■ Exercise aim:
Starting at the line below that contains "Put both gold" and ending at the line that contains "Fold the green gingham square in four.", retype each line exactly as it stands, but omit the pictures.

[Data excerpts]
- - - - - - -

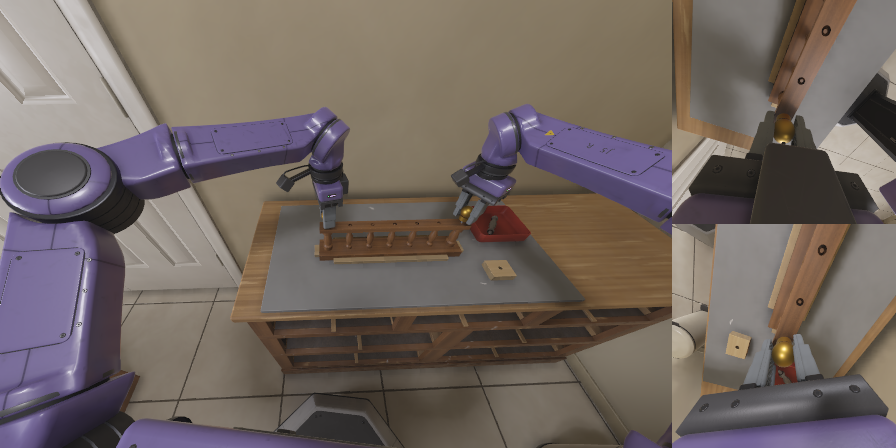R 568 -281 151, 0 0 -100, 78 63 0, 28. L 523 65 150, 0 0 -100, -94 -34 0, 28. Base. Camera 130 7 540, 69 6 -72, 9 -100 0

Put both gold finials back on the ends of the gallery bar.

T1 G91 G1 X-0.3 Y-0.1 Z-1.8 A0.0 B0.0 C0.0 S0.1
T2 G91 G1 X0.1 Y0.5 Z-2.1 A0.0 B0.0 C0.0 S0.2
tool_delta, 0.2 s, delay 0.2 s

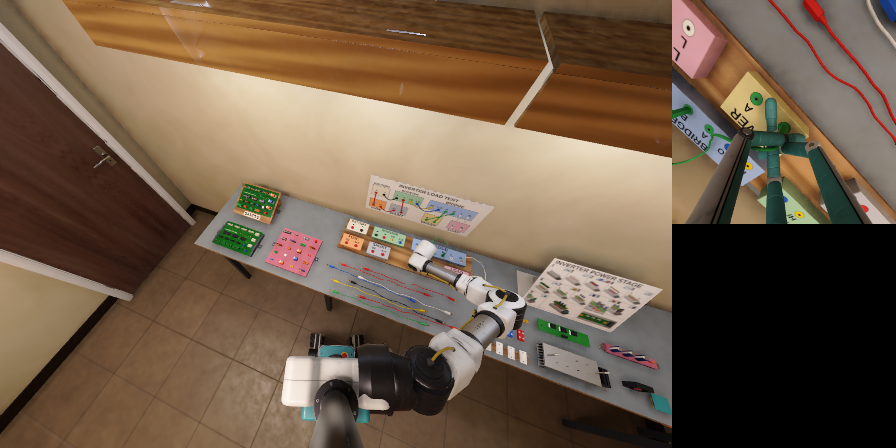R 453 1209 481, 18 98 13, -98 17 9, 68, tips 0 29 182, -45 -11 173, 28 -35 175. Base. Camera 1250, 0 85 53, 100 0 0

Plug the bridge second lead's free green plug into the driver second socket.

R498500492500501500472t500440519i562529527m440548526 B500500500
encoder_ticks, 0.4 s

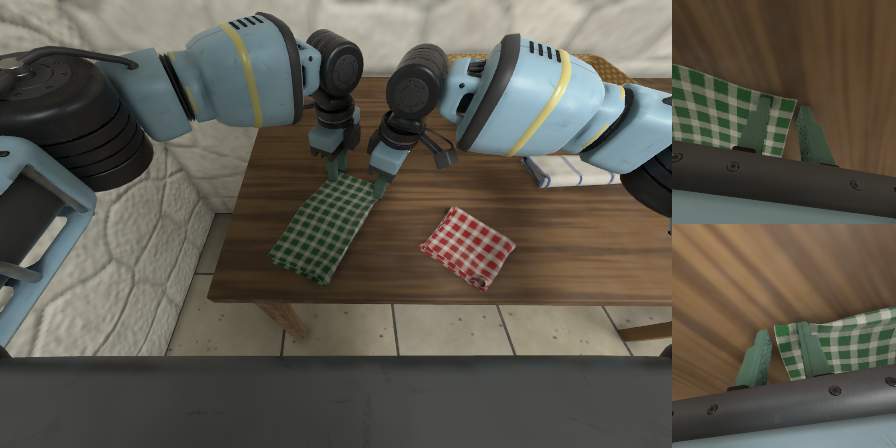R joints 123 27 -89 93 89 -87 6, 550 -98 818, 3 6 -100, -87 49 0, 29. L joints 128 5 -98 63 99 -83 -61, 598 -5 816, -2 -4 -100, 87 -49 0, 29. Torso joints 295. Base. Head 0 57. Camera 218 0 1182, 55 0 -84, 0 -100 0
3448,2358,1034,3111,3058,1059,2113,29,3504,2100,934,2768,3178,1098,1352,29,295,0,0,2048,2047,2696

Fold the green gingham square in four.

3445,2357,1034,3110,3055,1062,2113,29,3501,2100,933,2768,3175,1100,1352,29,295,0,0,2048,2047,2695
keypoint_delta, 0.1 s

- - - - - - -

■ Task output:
Put both gold finials back on the ends of the gallery bar.

T1 G91 G1 X-0.3 Y-0.1 Z-1.8 A0.0 B0.0 C0.0 S0.1
T2 G91 G1 X0.1 Y0.5 Z-2.1 A0.0 B0.0 C0.0 S0.2
tool_delta, 0.2 s, delay 0.2 s

R 453 1209 481, 18 98 13, -98 17 9, 68, tips 0 29 182, -45 -11 173, 28 -35 175. Base. Camera 1250, 0 85 53, 100 0 0

Plug the bridge second lead's free green plug into the driver second socket.

R498500492500501500472t500440519i562529527m440548526 B500500500
encoder_ticks, 0.4 s

R joints 123 27 -89 93 89 -87 6, 550 -98 818, 3 6 -100, -87 49 0, 29. L joints 128 5 -98 63 99 -83 -61, 598 -5 816, -2 -4 -100, 87 -49 0, 29. Torso joints 295. Base. Head 0 57. Camera 218 0 1182, 55 0 -84, 0 -100 0
3448,2358,1034,3111,3058,1059,2113,29,3504,2100,934,2768,3178,1098,1352,29,295,0,0,2048,2047,2696

Fold the green gingham square in four.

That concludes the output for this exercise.